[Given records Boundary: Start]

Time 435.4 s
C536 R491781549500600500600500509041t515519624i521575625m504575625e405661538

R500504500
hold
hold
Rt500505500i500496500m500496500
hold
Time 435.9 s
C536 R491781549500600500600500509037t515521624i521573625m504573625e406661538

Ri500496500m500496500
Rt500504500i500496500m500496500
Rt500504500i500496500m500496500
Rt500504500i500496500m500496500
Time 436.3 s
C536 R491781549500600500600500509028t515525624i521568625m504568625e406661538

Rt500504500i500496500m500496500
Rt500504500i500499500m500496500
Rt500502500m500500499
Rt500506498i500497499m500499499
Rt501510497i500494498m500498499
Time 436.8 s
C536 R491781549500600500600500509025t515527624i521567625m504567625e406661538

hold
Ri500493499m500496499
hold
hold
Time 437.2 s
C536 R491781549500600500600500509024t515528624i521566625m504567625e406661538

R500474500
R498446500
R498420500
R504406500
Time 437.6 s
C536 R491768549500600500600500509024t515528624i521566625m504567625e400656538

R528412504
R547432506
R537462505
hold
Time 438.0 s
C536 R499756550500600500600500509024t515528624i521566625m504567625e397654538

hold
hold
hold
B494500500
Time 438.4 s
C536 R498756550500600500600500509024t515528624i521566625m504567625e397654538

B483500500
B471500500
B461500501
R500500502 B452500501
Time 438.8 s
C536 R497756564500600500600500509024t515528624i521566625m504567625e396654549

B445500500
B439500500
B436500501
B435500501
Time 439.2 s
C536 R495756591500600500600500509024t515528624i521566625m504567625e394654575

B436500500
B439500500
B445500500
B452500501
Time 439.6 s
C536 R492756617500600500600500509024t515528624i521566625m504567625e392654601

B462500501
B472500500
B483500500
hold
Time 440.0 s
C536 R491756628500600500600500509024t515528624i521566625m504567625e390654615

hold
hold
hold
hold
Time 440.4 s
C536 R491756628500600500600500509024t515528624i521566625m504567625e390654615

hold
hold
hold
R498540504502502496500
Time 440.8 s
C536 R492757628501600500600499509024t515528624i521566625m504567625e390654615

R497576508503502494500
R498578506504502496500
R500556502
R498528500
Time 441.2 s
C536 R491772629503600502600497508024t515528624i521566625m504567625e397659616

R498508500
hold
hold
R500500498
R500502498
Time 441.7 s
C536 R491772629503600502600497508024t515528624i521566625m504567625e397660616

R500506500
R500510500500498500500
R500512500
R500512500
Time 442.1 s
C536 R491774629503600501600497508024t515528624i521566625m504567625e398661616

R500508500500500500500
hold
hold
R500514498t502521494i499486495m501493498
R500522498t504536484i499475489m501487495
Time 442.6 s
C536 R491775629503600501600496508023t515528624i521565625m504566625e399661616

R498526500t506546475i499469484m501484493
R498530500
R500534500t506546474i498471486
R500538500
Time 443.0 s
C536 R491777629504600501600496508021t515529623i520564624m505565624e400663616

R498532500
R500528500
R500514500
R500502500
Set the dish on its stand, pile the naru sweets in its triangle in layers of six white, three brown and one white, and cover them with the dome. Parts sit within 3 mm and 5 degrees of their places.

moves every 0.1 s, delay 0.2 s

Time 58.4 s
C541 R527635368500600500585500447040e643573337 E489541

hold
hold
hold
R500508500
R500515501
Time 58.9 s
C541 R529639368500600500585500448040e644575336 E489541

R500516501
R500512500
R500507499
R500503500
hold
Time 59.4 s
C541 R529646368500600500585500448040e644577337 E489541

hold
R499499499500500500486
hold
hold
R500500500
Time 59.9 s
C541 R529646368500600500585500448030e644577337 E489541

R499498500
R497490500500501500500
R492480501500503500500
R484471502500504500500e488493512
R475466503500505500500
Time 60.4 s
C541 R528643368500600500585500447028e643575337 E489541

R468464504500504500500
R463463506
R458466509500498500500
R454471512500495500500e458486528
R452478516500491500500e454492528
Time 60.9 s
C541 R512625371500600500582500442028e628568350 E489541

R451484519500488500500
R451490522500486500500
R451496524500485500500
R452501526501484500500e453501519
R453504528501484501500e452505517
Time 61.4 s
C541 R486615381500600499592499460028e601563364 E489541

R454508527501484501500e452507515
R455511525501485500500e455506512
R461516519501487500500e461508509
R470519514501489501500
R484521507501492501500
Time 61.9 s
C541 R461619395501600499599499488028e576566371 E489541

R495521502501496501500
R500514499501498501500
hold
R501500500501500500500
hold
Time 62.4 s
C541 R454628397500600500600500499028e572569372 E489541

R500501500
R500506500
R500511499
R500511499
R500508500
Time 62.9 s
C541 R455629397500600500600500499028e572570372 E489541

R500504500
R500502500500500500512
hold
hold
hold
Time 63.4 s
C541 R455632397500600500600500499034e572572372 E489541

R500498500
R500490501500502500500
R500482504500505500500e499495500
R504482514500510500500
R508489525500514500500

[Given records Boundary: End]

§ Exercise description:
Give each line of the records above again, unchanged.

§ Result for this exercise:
Time 435.4 s
C536 R491781549500600500600500509041t515519624i521575625m504575625e405661538

R500504500
hold
hold
Rt500505500i500496500m500496500
hold
Time 435.9 s
C536 R491781549500600500600500509037t515521624i521573625m504573625e406661538

Ri500496500m500496500
Rt500504500i500496500m500496500
Rt500504500i500496500m500496500
Rt500504500i500496500m500496500
Time 436.3 s
C536 R491781549500600500600500509028t515525624i521568625m504568625e406661538

Rt500504500i500496500m500496500
Rt500504500i500499500m500496500
Rt500502500m500500499
Rt500506498i500497499m500499499
Rt501510497i500494498m500498499
Time 436.8 s
C536 R491781549500600500600500509025t515527624i521567625m504567625e406661538

hold
Ri500493499m500496499
hold
hold
Time 437.2 s
C536 R491781549500600500600500509024t515528624i521566625m504567625e406661538

R500474500
R498446500
R498420500
R504406500
Time 437.6 s
C536 R491768549500600500600500509024t515528624i521566625m504567625e400656538

R528412504
R547432506
R537462505
hold
Time 438.0 s
C536 R499756550500600500600500509024t515528624i521566625m504567625e397654538

hold
hold
hold
B494500500
Time 438.4 s
C536 R498756550500600500600500509024t515528624i521566625m504567625e397654538

B483500500
B471500500
B461500501
R500500502 B452500501
Time 438.8 s
C536 R497756564500600500600500509024t515528624i521566625m504567625e396654549

B445500500
B439500500
B436500501
B435500501
Time 439.2 s
C536 R495756591500600500600500509024t515528624i521566625m504567625e394654575

B436500500
B439500500
B445500500
B452500501
Time 439.6 s
C536 R492756617500600500600500509024t515528624i521566625m504567625e392654601

B462500501
B472500500
B483500500
hold
Time 440.0 s
C536 R491756628500600500600500509024t515528624i521566625m504567625e390654615

hold
hold
hold
hold
Time 440.4 s
C536 R491756628500600500600500509024t515528624i521566625m504567625e390654615

hold
hold
hold
R498540504502502496500
Time 440.8 s
C536 R492757628501600500600499509024t515528624i521566625m504567625e390654615

R497576508503502494500
R498578506504502496500
R500556502
R498528500
Time 441.2 s
C536 R491772629503600502600497508024t515528624i521566625m504567625e397659616

R498508500
hold
hold
R500500498
R500502498
Time 441.7 s
C536 R491772629503600502600497508024t515528624i521566625m504567625e397660616

R500506500
R500510500500498500500
R500512500
R500512500
Time 442.1 s
C536 R491774629503600501600497508024t515528624i521566625m504567625e398661616

R500508500500500500500
hold
hold
R500514498t502521494i499486495m501493498
R500522498t504536484i499475489m501487495
Time 442.6 s
C536 R491775629503600501600496508023t515528624i521565625m504566625e399661616

R498526500t506546475i499469484m501484493
R498530500
R500534500t506546474i498471486
R500538500
Time 443.0 s
C536 R491777629504600501600496508021t515529623i520564624m505565624e400663616

R498532500
R500528500
R500514500
R500502500
Set the dish on its stand, pile the naru sweets in its triangle in layers of six white, three brown and one white, and cover them with the dome. Parts sit within 3 mm and 5 degrees of their places.

moves every 0.1 s, delay 0.2 s

Time 58.4 s
C541 R527635368500600500585500447040e643573337 E489541

hold
hold
hold
R500508500
R500515501
Time 58.9 s
C541 R529639368500600500585500448040e644575336 E489541

R500516501
R500512500
R500507499
R500503500
hold
Time 59.4 s
C541 R529646368500600500585500448040e644577337 E489541

hold
R499499499500500500486
hold
hold
R500500500
Time 59.9 s
C541 R529646368500600500585500448030e644577337 E489541

R499498500
R497490500500501500500
R492480501500503500500
R484471502500504500500e488493512
R475466503500505500500
Time 60.4 s
C541 R528643368500600500585500447028e643575337 E489541

R468464504500504500500
R463463506
R458466509500498500500
R454471512500495500500e458486528
R452478516500491500500e454492528
Time 60.9 s
C541 R512625371500600500582500442028e628568350 E489541

R451484519500488500500
R451490522500486500500
R451496524500485500500
R452501526501484500500e453501519
R453504528501484501500e452505517
Time 61.4 s
C541 R486615381500600499592499460028e601563364 E489541

R454508527501484501500e452507515
R455511525501485500500e455506512
R461516519501487500500e461508509
R470519514501489501500
R484521507501492501500
Time 61.9 s
C541 R461619395501600499599499488028e576566371 E489541

R495521502501496501500
R500514499501498501500
hold
R501500500501500500500
hold
Time 62.4 s
C541 R454628397500600500600500499028e572569372 E489541

R500501500
R500506500
R500511499
R500511499
R500508500
Time 62.9 s
C541 R455629397500600500600500499028e572570372 E489541

R500504500
R500502500500500500512
hold
hold
hold
Time 63.4 s
C541 R455632397500600500600500499034e572572372 E489541

R500498500
R500490501500502500500
R500482504500505500500e499495500
R504482514500510500500
R508489525500514500500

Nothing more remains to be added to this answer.